Some evidence exists that the Kremlin has already prepared a possible military intervention plan. In 2016, Moscow started transferring troops to the Belarusian border (RBC, June 2, 2016), establishing the 144th Motorized Rifle Division (headquartered in Yelnya, Smolensk region). This division is subordinated to the 20th Combined Army, redeployed mainly near the border with Ukraine to support fighting in Donbas. However, one of its regiments is stationed in Klintsy, Bryansk region, 40 kilometers from the Belarusian border, and a second one is located in Yelnya, Smolensk region, 90 km from the border; in front of two main Belarusian railway hubs—Orsha and Gomel. These motorized units could well be used in a potential crisis intervention, under the guise of a “joint anti-terrorist operation.” Judging by the scenarios of the 2015 military drills Interaction (Odkb-csto.org, August 20, 25, 2015) and Slavic Brotherhood (see EDM, September 9, 2015), developed by the General Staff of the Russian Armed Forces, the Kremlin may be considering the option of deploying troops to Belarus in response to local Maidan-like unrest to stabilize the situation and restore constitutional order. Yet, despite the above-cited warnings of Russian think tanks and intelligence services, in the current geopolitical environment it is actually the West that is more interested than Russia in preserving the status quo in Belarus, even at the cost of forestalling democratic transformations. For the West, of main importance is that Minsk commits to, at least, a neutral position and does not pose a security threat to Western countries, thus containing Russia’s aggressive modus operandi.

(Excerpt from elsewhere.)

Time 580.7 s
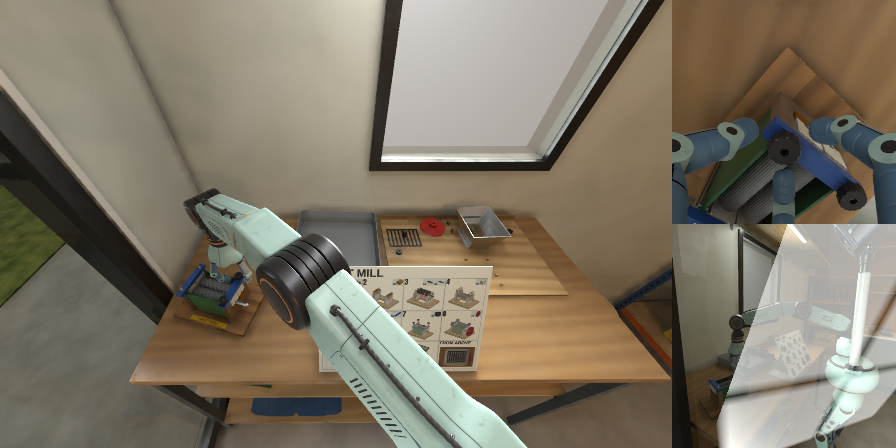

No evidence suggests Lukashenka will voluntarily give up Belarus’s independence and sovereignty; hence growing pressure from the Kremlin will likely push Minsk to further diversify its foreign policy and economic ties with the West and China. But this swinging pendulum of Belarusian foreign policy threatens to feed the Kremlin’s phobias, provoking new tensions that could lead to coercive scenarios.

Judging by current expert debates and intelligence assessments, Moscow is considering several options for Belarus. The first option is increasing full-spectrum pressure in order to gain strategic concessions that undermine Belarusian independence and push deeper economic, political and military integration with Russia. If unsuccessful, the second option is regime change via forced power transition or a coup, à la Montenegro. The third option is a military intervention similar to Crimea or Donbas, although, under current conditions, this is the least probable scenario. Nonetheless, it could remain relevant if the Kremlin believes it is irreversibly losing Belarus.